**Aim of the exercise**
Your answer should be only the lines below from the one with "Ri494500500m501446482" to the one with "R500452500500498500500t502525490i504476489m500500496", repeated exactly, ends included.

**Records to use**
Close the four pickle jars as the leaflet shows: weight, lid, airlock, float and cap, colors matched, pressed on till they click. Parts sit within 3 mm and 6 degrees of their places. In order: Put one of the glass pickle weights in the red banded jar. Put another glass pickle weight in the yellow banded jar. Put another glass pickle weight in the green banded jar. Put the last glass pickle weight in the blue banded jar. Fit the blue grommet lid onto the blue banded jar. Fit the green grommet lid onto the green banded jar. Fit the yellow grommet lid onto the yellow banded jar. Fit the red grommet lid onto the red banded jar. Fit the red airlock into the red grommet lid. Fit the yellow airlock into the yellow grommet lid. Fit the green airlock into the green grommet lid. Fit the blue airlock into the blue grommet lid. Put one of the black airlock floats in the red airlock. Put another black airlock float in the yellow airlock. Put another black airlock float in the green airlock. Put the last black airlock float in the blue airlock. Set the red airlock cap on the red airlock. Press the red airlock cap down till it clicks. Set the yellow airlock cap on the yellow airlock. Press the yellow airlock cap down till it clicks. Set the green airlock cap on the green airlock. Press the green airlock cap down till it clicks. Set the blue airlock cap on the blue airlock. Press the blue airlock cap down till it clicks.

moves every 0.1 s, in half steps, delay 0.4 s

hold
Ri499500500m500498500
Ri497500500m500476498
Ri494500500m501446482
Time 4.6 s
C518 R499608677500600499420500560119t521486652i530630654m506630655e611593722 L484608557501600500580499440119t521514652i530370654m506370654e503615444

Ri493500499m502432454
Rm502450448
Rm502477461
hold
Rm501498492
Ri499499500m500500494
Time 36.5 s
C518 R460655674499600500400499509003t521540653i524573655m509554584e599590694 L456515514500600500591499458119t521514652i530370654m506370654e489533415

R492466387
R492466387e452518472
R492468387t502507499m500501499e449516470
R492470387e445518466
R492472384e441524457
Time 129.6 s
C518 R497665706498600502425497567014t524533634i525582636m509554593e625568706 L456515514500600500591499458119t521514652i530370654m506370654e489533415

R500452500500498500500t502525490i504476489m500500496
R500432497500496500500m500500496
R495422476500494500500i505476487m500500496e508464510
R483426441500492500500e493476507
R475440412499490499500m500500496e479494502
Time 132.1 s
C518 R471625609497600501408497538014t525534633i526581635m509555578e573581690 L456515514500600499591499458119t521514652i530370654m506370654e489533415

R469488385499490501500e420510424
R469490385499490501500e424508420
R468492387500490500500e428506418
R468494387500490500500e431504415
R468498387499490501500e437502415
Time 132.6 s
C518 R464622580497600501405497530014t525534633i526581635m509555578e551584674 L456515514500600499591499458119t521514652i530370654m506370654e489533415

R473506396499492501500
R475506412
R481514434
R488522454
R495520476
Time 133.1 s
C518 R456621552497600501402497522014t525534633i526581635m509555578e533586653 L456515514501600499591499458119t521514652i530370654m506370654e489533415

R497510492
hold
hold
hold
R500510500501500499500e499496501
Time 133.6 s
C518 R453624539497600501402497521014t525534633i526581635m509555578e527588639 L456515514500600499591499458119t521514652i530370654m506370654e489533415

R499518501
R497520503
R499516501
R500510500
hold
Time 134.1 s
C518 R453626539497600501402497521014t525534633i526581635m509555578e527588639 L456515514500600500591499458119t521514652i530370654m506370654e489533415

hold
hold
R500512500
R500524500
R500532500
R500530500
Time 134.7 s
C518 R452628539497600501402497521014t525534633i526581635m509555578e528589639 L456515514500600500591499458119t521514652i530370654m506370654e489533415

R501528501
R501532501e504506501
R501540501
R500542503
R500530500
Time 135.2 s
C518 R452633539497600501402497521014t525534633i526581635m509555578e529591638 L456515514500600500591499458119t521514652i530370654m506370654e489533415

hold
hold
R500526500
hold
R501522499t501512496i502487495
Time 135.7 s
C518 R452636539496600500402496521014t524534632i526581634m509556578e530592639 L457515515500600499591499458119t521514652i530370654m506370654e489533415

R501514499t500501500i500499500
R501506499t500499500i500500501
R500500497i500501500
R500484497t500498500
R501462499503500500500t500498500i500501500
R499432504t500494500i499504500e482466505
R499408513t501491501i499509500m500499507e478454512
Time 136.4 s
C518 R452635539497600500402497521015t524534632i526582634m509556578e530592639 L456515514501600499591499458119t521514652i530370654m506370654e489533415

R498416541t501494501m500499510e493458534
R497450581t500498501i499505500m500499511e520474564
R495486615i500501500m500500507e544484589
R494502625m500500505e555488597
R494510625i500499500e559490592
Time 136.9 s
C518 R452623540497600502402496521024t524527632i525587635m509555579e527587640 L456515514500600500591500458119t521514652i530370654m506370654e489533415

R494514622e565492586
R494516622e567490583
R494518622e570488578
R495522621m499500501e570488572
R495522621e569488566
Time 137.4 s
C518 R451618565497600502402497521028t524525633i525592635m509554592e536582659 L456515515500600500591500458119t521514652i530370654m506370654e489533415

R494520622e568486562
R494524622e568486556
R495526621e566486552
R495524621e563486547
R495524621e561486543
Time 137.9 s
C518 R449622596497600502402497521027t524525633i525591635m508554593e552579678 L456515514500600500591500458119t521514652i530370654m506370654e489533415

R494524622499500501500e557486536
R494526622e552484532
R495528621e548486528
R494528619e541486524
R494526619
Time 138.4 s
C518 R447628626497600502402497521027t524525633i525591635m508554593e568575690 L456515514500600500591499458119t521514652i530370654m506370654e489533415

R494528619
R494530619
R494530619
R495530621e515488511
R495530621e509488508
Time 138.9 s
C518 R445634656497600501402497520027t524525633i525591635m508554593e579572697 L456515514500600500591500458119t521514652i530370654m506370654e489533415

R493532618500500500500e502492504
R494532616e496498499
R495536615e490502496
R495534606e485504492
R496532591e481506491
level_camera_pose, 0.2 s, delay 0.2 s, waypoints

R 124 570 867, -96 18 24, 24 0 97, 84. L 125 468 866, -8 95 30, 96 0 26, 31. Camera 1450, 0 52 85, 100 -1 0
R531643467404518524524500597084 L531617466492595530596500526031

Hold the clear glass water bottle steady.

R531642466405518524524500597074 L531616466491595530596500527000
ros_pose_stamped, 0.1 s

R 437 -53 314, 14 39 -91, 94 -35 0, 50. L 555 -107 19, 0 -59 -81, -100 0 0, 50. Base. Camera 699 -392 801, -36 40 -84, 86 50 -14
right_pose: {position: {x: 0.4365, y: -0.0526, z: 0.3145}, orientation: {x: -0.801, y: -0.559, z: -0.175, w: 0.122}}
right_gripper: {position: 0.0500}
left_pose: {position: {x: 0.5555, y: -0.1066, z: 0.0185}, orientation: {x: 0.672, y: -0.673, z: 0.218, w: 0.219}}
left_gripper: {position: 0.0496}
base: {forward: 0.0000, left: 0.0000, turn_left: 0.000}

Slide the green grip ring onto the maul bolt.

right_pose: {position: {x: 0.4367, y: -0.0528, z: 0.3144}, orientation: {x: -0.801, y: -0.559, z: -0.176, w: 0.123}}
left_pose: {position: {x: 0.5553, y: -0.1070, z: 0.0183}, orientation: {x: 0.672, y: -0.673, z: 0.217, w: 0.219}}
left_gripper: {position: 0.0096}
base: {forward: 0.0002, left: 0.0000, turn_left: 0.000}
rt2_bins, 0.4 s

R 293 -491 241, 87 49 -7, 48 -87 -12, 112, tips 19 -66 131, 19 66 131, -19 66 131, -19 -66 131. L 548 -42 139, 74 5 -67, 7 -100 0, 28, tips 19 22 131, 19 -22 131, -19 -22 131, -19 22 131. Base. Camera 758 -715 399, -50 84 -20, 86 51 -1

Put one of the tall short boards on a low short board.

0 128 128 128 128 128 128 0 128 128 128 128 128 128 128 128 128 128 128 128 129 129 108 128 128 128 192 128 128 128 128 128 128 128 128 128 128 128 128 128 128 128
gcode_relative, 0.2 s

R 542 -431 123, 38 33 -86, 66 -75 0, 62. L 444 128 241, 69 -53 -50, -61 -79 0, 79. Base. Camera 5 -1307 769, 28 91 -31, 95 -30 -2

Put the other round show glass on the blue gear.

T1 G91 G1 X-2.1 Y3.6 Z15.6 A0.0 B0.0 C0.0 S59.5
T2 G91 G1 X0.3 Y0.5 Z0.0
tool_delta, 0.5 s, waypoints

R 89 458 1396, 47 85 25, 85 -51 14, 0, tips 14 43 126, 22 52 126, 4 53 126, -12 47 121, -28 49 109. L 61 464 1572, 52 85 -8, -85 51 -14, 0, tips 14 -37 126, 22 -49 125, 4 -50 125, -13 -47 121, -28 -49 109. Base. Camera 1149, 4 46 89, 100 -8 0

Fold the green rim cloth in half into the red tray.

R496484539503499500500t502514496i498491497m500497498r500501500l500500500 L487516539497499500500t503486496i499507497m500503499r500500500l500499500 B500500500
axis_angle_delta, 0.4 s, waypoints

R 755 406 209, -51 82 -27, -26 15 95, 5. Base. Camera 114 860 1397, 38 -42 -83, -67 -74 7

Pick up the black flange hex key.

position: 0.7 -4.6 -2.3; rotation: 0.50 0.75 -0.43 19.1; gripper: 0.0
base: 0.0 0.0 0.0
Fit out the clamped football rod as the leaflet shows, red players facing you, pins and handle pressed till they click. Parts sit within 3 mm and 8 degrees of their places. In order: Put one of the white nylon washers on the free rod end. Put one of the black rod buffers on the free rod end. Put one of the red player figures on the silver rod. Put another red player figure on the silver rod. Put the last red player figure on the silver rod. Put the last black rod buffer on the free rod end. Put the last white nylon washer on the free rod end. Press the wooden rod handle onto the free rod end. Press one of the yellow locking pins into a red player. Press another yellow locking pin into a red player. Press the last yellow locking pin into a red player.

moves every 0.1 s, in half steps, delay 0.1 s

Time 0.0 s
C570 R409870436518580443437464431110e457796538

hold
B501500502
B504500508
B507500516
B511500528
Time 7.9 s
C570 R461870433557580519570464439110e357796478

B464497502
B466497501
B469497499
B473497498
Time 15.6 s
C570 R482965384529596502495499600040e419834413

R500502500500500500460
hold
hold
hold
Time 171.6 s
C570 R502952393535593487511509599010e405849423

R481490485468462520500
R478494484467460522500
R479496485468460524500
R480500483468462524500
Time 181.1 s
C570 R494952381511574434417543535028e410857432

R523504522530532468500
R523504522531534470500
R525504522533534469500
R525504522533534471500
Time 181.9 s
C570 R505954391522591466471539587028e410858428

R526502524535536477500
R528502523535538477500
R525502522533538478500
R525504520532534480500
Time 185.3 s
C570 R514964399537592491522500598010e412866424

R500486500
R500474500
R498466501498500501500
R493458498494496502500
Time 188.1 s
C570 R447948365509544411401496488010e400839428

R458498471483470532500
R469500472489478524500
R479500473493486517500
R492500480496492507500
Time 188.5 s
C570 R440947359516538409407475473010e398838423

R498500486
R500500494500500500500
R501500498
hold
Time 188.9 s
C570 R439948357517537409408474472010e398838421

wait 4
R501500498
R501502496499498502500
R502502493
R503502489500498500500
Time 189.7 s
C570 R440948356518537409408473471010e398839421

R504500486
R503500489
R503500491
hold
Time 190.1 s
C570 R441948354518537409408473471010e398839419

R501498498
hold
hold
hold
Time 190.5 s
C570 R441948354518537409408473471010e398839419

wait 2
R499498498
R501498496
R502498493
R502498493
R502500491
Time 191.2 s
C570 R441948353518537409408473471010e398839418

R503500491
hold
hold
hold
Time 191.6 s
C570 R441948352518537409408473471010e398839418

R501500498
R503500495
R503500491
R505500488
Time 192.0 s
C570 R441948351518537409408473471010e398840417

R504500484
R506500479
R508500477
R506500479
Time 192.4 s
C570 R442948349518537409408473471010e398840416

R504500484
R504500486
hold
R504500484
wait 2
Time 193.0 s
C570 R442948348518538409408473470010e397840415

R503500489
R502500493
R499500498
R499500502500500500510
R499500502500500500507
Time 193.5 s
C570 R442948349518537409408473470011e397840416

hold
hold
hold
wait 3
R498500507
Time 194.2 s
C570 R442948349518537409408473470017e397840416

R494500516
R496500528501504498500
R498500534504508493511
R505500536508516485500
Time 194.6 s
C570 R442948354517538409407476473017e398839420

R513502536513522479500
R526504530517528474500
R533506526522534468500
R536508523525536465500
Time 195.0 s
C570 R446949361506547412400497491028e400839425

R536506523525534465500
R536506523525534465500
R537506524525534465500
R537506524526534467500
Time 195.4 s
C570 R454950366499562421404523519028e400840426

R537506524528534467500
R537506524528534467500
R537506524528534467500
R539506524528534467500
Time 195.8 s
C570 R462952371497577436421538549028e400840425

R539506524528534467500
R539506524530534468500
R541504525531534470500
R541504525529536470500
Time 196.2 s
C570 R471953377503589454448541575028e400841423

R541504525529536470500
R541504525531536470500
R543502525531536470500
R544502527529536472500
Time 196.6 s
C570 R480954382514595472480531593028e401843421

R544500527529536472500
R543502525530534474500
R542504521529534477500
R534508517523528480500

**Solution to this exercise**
Ri494500500m501446482
Time 4.6 s
C518 R499608677500600499420500560119t521486652i530630654m506630655e611593722 L484608557501600500580499440119t521514652i530370654m506370654e503615444

Ri493500499m502432454
Rm502450448
Rm502477461
hold
Rm501498492
Ri499499500m500500494
Time 36.5 s
C518 R460655674499600500400499509003t521540653i524573655m509554584e599590694 L456515514500600500591499458119t521514652i530370654m506370654e489533415

R492466387
R492466387e452518472
R492468387t502507499m500501499e449516470
R492470387e445518466
R492472384e441524457
Time 129.6 s
C518 R497665706498600502425497567014t524533634i525582636m509554593e625568706 L456515514500600500591499458119t521514652i530370654m506370654e489533415

R500452500500498500500t502525490i504476489m500500496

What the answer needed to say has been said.